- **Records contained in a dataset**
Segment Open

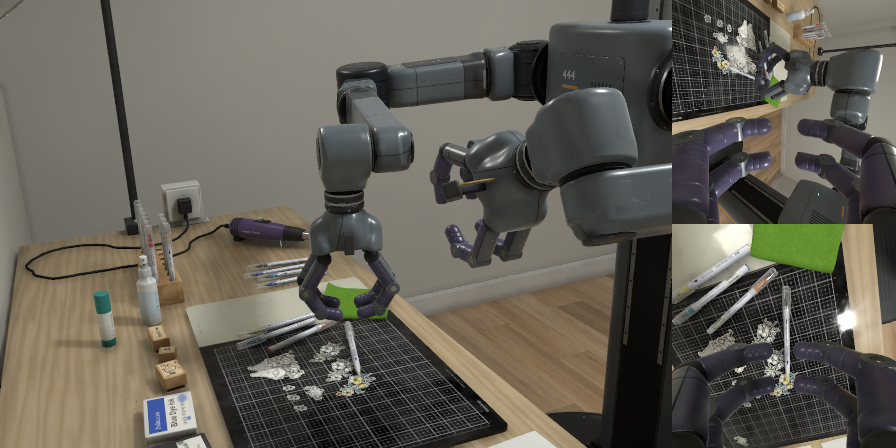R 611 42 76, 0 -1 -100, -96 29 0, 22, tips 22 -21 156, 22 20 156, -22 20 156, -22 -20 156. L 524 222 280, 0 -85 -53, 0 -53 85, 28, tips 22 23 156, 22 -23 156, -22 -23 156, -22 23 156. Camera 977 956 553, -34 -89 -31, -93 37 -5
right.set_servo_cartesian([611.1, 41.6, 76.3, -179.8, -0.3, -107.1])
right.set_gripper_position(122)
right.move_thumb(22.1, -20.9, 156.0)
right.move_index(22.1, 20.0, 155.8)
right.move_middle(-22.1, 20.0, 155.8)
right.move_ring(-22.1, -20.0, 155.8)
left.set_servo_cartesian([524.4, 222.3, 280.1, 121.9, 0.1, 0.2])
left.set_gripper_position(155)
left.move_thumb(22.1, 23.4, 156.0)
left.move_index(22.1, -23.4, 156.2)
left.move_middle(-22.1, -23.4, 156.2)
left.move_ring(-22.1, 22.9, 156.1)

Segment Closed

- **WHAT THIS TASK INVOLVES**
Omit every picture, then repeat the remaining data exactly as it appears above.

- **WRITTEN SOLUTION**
R 611 42 76, 0 -1 -100, -96 29 0, 22, tips 22 -21 156, 22 20 156, -22 20 156, -22 -20 156. L 524 222 280, 0 -85 -53, 0 -53 85, 28, tips 22 23 156, 22 -23 156, -22 -23 156, -22 23 156. Camera 977 956 553, -34 -89 -31, -93 37 -5
right.set_servo_cartesian([611.1, 41.6, 76.3, -179.8, -0.3, -107.1])
right.set_gripper_position(122)
right.move_thumb(22.1, -20.9, 156.0)
right.move_index(22.1, 20.0, 155.8)
right.move_middle(-22.1, 20.0, 155.8)
right.move_ring(-22.1, -20.0, 155.8)
left.set_servo_cartesian([524.4, 222.3, 280.1, 121.9, 0.1, 0.2])
left.set_gripper_position(155)
left.move_thumb(22.1, 23.4, 156.0)
left.move_index(22.1, -23.4, 156.2)
left.move_middle(-22.1, -23.4, 156.2)
left.move_ring(-22.1, 22.9, 156.1)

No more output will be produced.